The opening of the late, great television show “Lou Grant,” starring the late, great Ed Asner, begins with a bird chirping in a tree, the tree being felled to make paper, presses rolling as the newspaper is printed, then back to a chirping bird again as the day-old newspaper is used to line the bottom of a cage.

Back when I only dreamed of being a journalist, I used to watch this show. I ended up writing for magazines instead of newspapers, but the dream remained, and largely was fulfilled. Watching this show again reminds me of how it felt at the beginning, the irony and the gallows humor and even the nobility of it all.  But always among these feelings was an awareness of how fleeting it all was,. No matter how precious the words and how important the topic, the next day, they would be covered with husks and feathers.

Now more than eight out of ten of Americans obtain their news from digital devices. The daily news cycle has given way to the hourly one. Newspapers may be dying … but the transitoriness remains. Sic transit gloria mundi. Thus passes the glory of the world.
Ticking Clock

Ticking Clock

As I mentioned yesterday, these are open days. But what I don’t say is that the week between Christmas and New Years has usually been open for me. 

It was open when I was writing for a nonprofit and, before that, for a university. It was open during my freelance career. About the only time it wasn’t was early in my magazine-writing days, when I was a lowly assistant editor and had no accrued vacation time. I still remember how weird it felt to be going into an office the final week of December, even an office in midtown Manhattan. I was supposed to be staring into a fireplace or admiring a Christmas tree, not proofing copy!

Until this year, though, these precious holiday hours came with a price tag, a ticking clock. They always seemed luxuriously long on December 26th and 27th, but by December 29th and 30th, I was always wondering where the time had gone. 

These hours seemed to disappear at lightning speed, far more quickly than ordinary time, and inevitably I had nothing to show for them. That was the point, of course. It’s still the point. Only now the ticking clock has — sort of — disappeared.

Open Calendar

Open Calendar

A tree, a couch, an open week. These are days when dreaming is possible, when sitting still and doing nothing is not only permissible but almost encouraged. 

School is out, holiday to-dos are to-done. The calendar is open, the tasks complete. Even nature seems to be holding its breath. Autumn behind us, winter yet to truly begin.

Yesterday I watched two old movies and an episode of “The Ascent of Man.” Today I may put away some gifts and do a bit of tidying.
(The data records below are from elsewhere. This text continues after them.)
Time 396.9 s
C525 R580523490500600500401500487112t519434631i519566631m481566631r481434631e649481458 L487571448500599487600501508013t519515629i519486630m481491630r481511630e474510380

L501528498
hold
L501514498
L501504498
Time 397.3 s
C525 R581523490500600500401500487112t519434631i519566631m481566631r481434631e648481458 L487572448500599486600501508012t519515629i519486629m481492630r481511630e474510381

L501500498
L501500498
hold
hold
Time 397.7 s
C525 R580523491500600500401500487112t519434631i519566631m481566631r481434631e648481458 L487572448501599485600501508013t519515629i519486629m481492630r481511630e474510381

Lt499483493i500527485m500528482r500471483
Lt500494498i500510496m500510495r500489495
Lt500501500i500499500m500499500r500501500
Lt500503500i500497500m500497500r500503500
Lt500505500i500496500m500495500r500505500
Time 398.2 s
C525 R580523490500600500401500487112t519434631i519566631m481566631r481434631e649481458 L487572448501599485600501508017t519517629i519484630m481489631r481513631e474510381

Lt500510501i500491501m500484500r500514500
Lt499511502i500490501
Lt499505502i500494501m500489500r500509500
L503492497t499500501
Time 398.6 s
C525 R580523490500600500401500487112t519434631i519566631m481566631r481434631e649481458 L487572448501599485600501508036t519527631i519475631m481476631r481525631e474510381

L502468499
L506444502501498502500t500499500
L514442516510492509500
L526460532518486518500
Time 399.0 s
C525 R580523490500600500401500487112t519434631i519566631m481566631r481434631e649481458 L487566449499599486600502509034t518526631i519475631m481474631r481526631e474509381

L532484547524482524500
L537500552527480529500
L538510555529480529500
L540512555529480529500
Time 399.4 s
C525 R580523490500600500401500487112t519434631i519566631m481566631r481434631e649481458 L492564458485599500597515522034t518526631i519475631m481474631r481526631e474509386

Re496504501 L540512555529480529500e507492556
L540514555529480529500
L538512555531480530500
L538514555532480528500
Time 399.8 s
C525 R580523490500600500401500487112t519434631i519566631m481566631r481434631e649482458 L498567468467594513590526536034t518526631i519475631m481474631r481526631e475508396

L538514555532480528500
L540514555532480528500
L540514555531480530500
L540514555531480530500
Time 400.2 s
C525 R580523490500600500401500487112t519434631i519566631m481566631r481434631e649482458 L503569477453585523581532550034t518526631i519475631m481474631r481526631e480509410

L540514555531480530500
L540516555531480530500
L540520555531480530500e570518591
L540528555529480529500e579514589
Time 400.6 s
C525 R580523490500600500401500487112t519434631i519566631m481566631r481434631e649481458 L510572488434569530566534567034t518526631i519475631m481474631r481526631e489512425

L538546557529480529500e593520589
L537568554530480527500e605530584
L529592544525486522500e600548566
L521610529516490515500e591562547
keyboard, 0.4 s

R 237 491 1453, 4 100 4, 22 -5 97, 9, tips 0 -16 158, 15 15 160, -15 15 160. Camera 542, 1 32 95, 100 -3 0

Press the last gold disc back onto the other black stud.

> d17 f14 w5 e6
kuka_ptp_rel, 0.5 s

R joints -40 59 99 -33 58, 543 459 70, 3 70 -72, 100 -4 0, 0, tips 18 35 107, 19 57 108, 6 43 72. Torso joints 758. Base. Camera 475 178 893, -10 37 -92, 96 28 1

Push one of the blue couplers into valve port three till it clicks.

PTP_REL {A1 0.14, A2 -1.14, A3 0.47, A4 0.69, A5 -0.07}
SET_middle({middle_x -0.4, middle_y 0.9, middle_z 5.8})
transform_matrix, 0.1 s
But then again … I may not.

Two Solstices

Two Solstices

We have one Christmas, one Easter, one Independence Day. But we have two solstices: one for the shortest day and one for the longest.

As I sit here this morning, watching the world slowly lighten, I think about the imminent wisdom of these dual celebrations. You could see one as our pinnacle and one as our nadir. But there is a hopeful message in each, too.

In summer we revel in the long twilight, the early morning, the profusion. In winter we tell ourselves, it’s all up from here. 

We live in the present for one, in the future with the other. Surely we could do with a little of each.